Question

A sample of bleach was analyzed as in this procedure. The only procedural difference is that the student weighed out the bleach solution used instead of pipetting a certain volume of bleach. The student weighed out 0.634 g of commercial bleach solution. It was found that it required 13.24 mL of 0.0732 M sodium thiosulfate solution to react with the iodine produced. What is the percentage of sodium hypochlorite in this bleach sample

Answer 1

Answer:

% = 5.69%

Explanation:

To do this, we need to write the equations taking place here. First, this is a REDOX reaction where the hypoclorite and thiosulfate solution reacts. The balanced equations are:

ClO⁻ + 2I⁻ + 2H⁺ -------> Cl⁻ +  I₂ + H₂O

I₂ + 2S₂O₃²⁻ -----------> 2I⁻ + S₄O₆²⁻

We already have the required volume and concentration of the thiosulfate solution, so we can calculate the moles of thiosulfate.
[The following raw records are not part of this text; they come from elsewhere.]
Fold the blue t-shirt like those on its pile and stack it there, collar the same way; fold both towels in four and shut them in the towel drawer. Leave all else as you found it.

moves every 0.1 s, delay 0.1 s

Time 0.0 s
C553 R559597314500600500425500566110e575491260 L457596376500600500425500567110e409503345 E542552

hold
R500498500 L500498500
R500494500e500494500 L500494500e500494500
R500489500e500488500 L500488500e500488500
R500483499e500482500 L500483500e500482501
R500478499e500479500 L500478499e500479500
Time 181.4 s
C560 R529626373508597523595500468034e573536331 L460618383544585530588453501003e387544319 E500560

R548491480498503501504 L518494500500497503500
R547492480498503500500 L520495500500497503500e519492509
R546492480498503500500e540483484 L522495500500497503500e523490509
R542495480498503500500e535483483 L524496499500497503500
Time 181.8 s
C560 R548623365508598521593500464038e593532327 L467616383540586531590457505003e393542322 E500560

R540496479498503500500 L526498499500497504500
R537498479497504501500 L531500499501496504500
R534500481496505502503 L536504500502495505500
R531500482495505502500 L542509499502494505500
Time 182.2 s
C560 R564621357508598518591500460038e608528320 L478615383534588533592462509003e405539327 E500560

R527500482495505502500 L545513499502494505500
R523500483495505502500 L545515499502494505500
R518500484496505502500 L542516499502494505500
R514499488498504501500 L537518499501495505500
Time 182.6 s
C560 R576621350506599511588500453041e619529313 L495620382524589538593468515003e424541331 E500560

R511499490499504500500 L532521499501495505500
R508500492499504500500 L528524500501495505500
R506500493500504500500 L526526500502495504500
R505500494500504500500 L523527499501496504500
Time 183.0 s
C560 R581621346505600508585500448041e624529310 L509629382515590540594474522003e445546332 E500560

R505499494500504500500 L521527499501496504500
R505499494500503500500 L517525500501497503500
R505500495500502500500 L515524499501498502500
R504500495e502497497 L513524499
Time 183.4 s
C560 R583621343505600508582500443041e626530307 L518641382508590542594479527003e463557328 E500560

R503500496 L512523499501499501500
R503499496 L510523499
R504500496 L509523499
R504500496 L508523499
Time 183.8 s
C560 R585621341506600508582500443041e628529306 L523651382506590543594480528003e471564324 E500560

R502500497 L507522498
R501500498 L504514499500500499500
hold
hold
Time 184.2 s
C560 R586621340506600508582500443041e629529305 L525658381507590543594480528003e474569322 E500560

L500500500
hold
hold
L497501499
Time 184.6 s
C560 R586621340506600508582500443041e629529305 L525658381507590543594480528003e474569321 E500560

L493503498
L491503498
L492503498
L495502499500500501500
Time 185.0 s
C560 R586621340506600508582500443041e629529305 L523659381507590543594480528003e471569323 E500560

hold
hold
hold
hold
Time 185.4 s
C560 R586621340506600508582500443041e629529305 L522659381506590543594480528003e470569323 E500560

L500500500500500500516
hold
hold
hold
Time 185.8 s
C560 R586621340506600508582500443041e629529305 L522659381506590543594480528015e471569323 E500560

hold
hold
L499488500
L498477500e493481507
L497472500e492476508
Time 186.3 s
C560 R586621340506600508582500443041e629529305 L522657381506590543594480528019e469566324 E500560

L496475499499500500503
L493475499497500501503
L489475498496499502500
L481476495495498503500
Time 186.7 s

With this moles, we can calculate the moles of hypochlorite, then the mass and finally the %.

The moles of thiosulfate would be:

moles S₂O₃²⁻ = V * M

moles S₂O₃²⁻ = 0.01324 * 0.0732 = 9.69x10⁻⁴ moles

Now according to the above reactions, we can see that

moles I₂ = moles ClO⁻

and

moles I₂ / moles S₂O₃²⁻ = 1/2

Therefore, let's calculate the moles of ClO⁻:

moles ClO⁻ = 9.69x10⁻⁴ / 2 = 4.845x10⁻⁴ moles

Now, we can calculate the mass of these moles, using the molar mass of sodium hypochlorite which is 74.44 g/mol:

m = 74.44 * 4.845x10⁻⁴

m = 0.036 g

Finally the % of this, in the bleach sample would be:

% = 0.036 / 0.634 * 100

% = 5.69%